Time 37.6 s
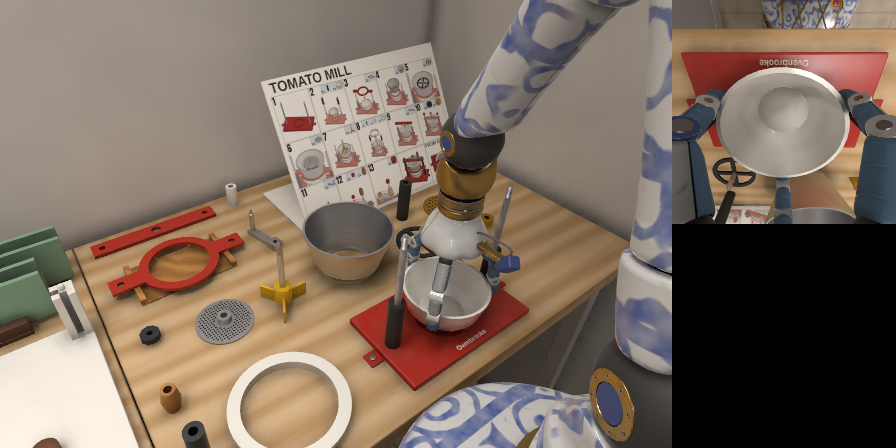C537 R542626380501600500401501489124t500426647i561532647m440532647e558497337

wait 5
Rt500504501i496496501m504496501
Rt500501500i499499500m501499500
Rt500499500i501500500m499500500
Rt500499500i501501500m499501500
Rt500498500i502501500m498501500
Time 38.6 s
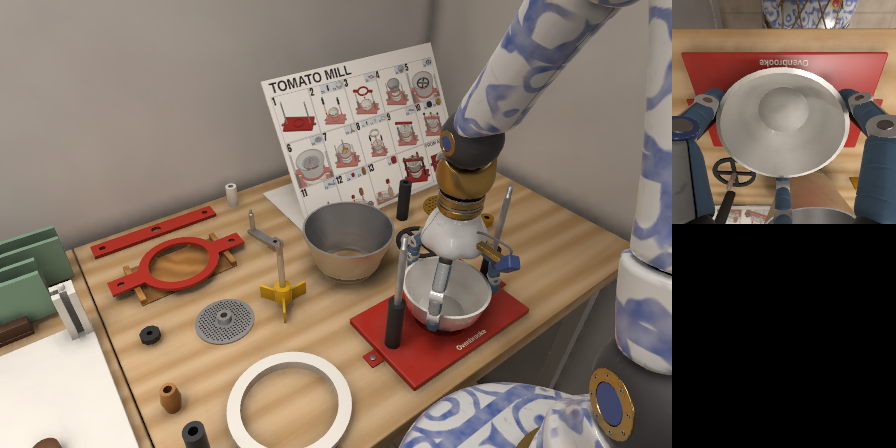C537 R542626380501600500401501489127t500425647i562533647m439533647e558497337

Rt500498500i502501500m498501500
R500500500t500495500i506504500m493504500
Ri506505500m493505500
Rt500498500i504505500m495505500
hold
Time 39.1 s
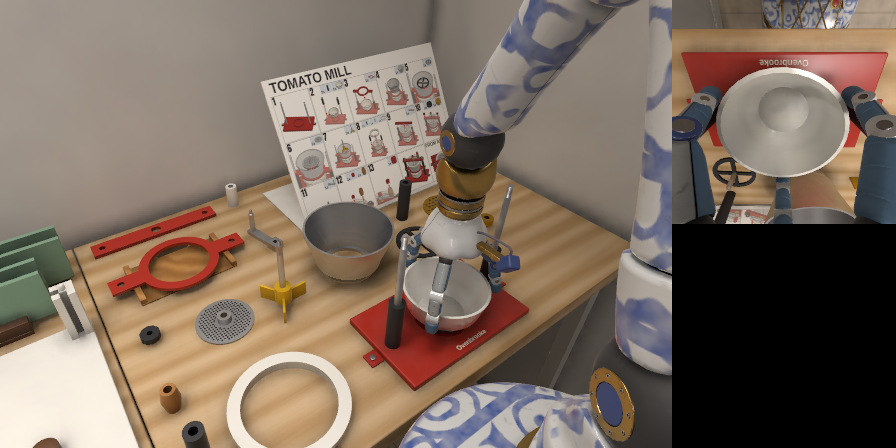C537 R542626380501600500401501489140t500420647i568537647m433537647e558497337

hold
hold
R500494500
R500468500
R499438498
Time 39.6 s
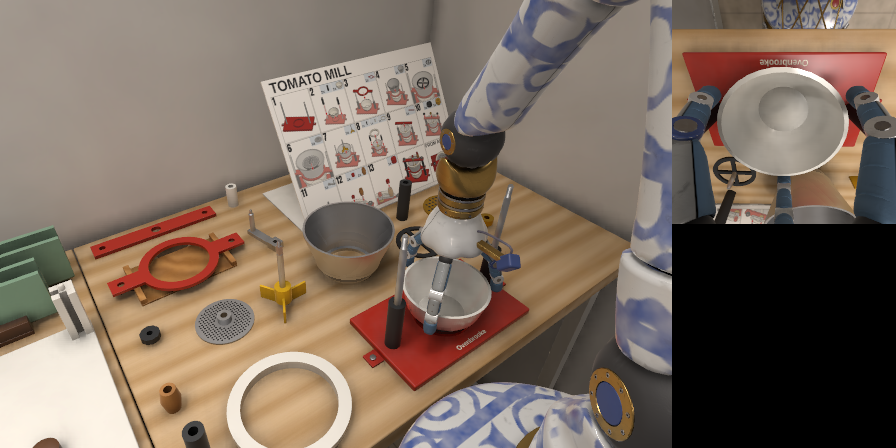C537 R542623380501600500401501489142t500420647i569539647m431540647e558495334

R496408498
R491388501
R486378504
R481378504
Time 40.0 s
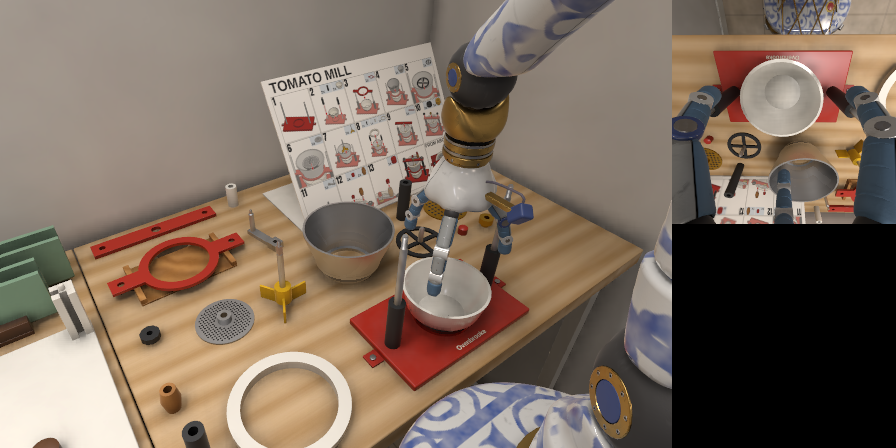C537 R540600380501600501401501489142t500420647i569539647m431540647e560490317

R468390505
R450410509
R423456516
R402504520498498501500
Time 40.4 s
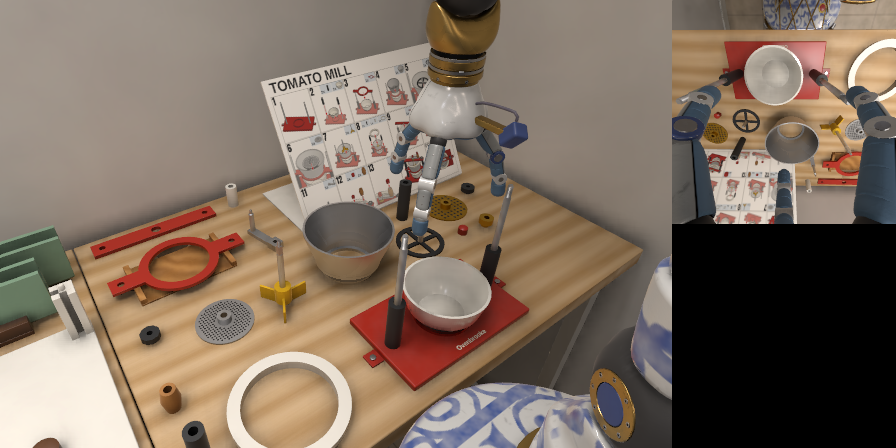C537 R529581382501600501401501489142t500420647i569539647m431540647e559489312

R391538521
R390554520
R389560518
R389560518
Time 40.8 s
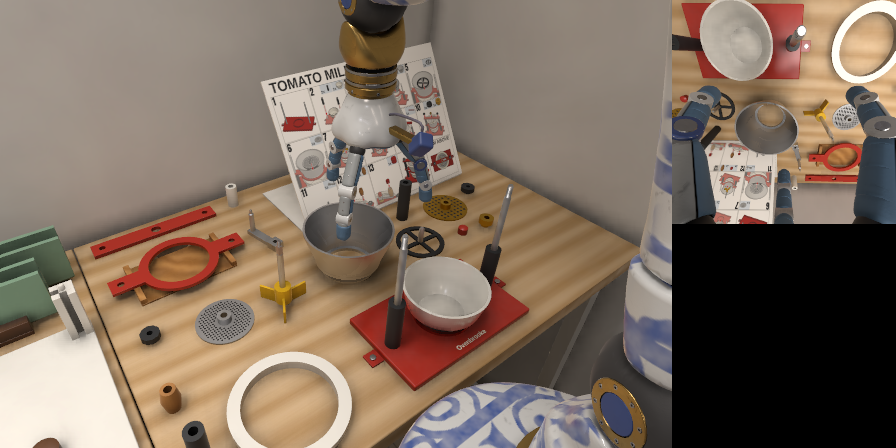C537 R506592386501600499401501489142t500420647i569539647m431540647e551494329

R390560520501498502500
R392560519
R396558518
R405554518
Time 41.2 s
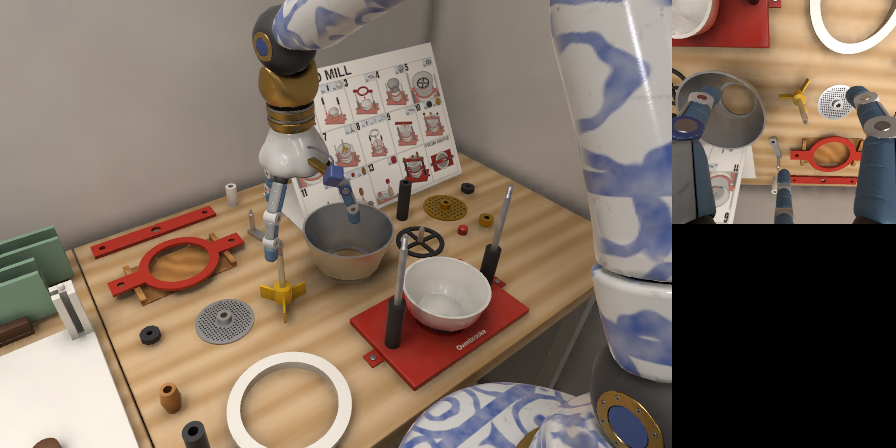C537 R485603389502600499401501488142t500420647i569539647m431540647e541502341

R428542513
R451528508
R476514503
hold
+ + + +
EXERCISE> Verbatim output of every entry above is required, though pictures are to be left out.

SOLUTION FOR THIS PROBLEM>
Time 37.6 s
C537 R542626380501600500401501489124t500426647i561532647m440532647e558497337

wait 5
Rt500504501i496496501m504496501
Rt500501500i499499500m501499500
Rt500499500i501500500m499500500
Rt500499500i501501500m499501500
Rt500498500i502501500m498501500
Time 38.6 s
C537 R542626380501600500401501489127t500425647i562533647m439533647e558497337

Rt500498500i502501500m498501500
R500500500t500495500i506504500m493504500
Ri506505500m493505500
Rt500498500i504505500m495505500
hold
Time 39.1 s
C537 R542626380501600500401501489140t500420647i568537647m433537647e558497337

hold
hold
R500494500
R500468500
R499438498
Time 39.6 s
C537 R542623380501600500401501489142t500420647i569539647m431540647e558495334

R496408498
R491388501
R486378504
R481378504
Time 40.0 s
C537 R540600380501600501401501489142t500420647i569539647m431540647e560490317

R468390505
R450410509
R423456516
R402504520498498501500
Time 40.4 s
C537 R529581382501600501401501489142t500420647i569539647m431540647e559489312

R391538521
R390554520
R389560518
R389560518
Time 40.8 s
C537 R506592386501600499401501489142t500420647i569539647m431540647e551494329

R390560520501498502500
R392560519
R396558518
R405554518
Time 41.2 s
C537 R485603389502600499401501488142t500420647i569539647m431540647e541502341

R428542513
R451528508
R476514503
hold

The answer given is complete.